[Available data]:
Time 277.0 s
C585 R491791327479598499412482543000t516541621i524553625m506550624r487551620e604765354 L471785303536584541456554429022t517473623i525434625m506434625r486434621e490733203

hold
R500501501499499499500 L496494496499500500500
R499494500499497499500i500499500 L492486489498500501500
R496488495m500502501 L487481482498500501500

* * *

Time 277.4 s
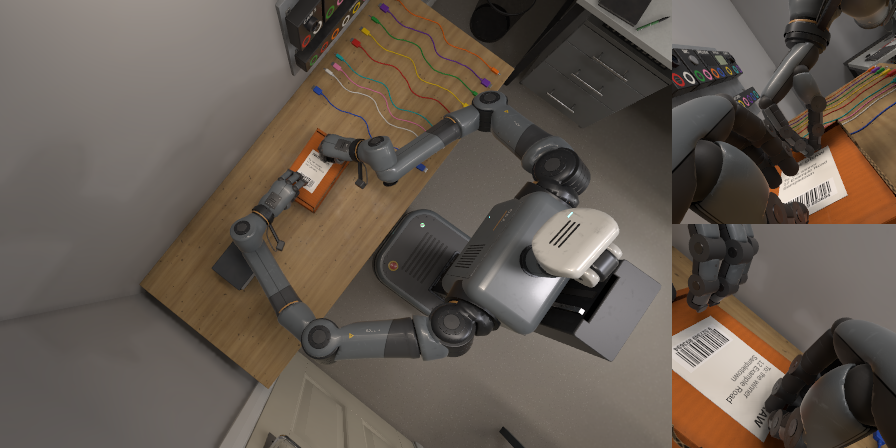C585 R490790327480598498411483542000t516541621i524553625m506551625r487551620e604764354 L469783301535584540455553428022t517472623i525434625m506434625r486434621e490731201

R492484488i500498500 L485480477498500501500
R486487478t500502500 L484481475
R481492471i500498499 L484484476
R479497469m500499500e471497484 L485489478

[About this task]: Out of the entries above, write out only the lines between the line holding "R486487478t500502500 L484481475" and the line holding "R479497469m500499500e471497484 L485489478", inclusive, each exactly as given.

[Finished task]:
R486487478t500502500 L484481475
R481492471i500498499 L484484476
R479497469m500499500e471497484 L485489478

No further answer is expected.